Chapter 2 Walkthrough

This chapter walks through a minimal example of a targets-powered data analysis project. The source code is available here, and it has a free RStudio Cloud workspace where you can try the code in your web browser. The documentation website links to other examples.

2.1 About this minimal example

The goal of this minimal workflow is to assess the relationship among ozone, wind, and temperature in base R’s airquality dataset. We read the data from a file, preprocess it, visualize some of the variables, fit a regression model, and generate an R Markdown report to communicate the results.

2.2 File structure

The file structure of the project looks like this.

├── _targets.R
├── R/
├──── functions.R
├── data/
└──── raw_data.csv

raw_data.csv contains the data we want to analyze.

Ozone,Solar.R,Wind,Temp,Month,Day
36,118,8.0,72,5,2
12,149,12.6,74,5,3
...

functions.R contains our custom user-defined functions. (See the best practices chapter for a discussion of function-oriented workflows.)

# functions.R
create_plot <- function(data) {
  ggplot(data) +
    geom_histogram(aes(x = Ozone)) +
    theme_gray(24)
}

Whereas files raw_data.csv and functions.R are typical user-defined components of a project-oriented workflow, _targets.R file is special.

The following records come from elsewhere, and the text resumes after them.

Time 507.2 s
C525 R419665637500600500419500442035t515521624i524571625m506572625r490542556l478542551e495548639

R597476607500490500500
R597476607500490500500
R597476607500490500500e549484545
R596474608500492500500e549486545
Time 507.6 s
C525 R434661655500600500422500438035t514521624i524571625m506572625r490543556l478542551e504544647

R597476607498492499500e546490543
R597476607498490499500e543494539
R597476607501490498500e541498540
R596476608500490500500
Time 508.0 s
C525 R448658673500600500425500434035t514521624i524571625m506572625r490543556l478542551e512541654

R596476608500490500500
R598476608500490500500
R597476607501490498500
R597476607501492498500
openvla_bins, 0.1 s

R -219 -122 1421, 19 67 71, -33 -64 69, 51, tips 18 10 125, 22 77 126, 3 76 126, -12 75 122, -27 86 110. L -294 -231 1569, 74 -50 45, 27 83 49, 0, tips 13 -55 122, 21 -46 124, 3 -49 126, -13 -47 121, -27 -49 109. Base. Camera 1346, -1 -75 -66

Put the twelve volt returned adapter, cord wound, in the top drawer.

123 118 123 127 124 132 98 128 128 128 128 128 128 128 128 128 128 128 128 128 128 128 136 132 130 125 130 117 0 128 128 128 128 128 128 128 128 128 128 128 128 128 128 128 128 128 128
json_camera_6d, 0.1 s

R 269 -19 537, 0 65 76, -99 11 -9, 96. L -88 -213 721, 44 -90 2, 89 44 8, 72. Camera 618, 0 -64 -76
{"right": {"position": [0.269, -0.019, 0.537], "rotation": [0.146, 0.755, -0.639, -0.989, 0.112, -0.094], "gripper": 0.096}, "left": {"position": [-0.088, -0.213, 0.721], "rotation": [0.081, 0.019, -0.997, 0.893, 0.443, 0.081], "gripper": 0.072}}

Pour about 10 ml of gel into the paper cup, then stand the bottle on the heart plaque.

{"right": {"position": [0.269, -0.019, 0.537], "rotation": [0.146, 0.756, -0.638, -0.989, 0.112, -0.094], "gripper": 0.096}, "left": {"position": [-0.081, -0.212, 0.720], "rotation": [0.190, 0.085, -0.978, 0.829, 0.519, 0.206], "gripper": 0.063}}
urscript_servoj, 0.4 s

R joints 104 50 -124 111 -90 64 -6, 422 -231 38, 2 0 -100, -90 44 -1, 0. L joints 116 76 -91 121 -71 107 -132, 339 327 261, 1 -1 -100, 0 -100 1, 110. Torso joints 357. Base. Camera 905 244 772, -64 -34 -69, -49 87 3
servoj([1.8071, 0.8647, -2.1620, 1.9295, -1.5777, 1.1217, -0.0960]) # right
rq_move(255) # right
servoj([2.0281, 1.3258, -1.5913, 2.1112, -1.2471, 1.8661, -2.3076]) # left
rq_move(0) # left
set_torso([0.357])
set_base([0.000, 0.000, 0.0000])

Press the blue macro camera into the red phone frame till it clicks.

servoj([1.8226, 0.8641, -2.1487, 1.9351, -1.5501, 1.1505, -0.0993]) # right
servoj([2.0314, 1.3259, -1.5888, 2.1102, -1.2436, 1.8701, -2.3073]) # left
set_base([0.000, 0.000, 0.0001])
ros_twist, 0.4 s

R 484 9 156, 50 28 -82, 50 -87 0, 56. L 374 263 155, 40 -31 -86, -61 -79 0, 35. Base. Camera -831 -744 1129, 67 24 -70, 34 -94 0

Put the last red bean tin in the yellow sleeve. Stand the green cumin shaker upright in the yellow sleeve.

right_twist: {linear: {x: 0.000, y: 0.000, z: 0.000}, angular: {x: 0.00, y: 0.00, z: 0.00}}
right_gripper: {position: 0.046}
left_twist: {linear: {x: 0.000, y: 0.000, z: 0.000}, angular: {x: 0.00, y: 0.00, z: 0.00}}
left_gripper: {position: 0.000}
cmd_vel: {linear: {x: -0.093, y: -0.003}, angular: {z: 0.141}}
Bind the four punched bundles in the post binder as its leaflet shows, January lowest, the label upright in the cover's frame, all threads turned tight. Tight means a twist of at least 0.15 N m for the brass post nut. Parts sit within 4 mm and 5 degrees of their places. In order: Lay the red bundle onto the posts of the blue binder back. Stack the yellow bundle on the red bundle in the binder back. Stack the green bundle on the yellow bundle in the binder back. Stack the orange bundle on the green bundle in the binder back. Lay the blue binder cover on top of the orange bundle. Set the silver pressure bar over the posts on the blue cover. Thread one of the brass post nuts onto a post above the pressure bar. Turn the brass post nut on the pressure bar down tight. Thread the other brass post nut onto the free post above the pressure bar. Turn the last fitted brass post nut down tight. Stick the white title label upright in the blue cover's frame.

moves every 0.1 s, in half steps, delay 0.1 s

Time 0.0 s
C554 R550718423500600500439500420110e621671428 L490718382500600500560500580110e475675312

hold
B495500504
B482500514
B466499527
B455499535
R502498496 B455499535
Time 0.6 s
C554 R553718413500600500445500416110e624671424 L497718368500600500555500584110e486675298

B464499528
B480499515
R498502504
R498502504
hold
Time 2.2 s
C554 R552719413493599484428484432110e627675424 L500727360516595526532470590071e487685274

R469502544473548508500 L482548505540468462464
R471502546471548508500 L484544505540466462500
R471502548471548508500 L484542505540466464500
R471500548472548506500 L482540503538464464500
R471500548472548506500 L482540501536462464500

Every targets workflow needs a file called _targets.R in the project’s root directory. Functions tar_script() and tar_edit() can help you create one. Ours looks looks like this:

# _targets.R
library(targets)
source("R/functions.R")
options(tidyverse.quiet = TRUE)
tar_option_set(packages = c("biglm", "tidyverse"))
list(
  tar_target(
    raw_data_file,
    "data/raw_data.csv",
    format = "file"
  ),
  tar_target(
    raw_data,
    read_csv(raw_data_file, col_types = cols())
  ),
  tar_target(
    data,
    raw_data %>%
      mutate(Ozone = replace_na(Ozone, mean(Ozone, na.rm = TRUE)))
  ),
  tar_target(hist, create_plot(data)),
  tar_target(fit, biglm(Ozone ~ Wind + Temp, data))
)

All _targets.R scripts have these requirements.

  1. Load the targets package itself. (_targets.R scripts created with tar_script() automatically insert a library(targets) line at the top by default.)
  2. Load your custom functions and global objects into the R session. In our case, our only such object is the create_plot() function, and we load it into the session by calling source("R/functions.R").
  3. Call tar_option_set() to set the default settings for all you targets, such as the names of required packages and the data storage format. Individual targets can override these settings.
  4. Define individual targets with the tar_target() function. Each target is an intermediate step of the workflow. At minimum, a target must have a name and an R expression. This expression runs when the pipeline builds the target, and the return value is saved as a file in the _targets/objects/ folder. The only targets not stored in _/targets/objects/ are dynamic files such as raw_data_file. Here, format = "file" makes raw_data_file a dynamic file. That means targets watches the data at the file paths returned from the expression (in this case, "data/raw_data.csv").
  5. Every _targets.R script must end with a list of your tar_target() objects. Those objects can be nested, i.e. lists within lists.

2.3 Inspect the pipeline

Before you run the pipeline for real, you should always inspect the manifest and the graph for errors. tar_manifest() shows you a data frame information about the targets, and it has functionality to specify the targets and columns returned.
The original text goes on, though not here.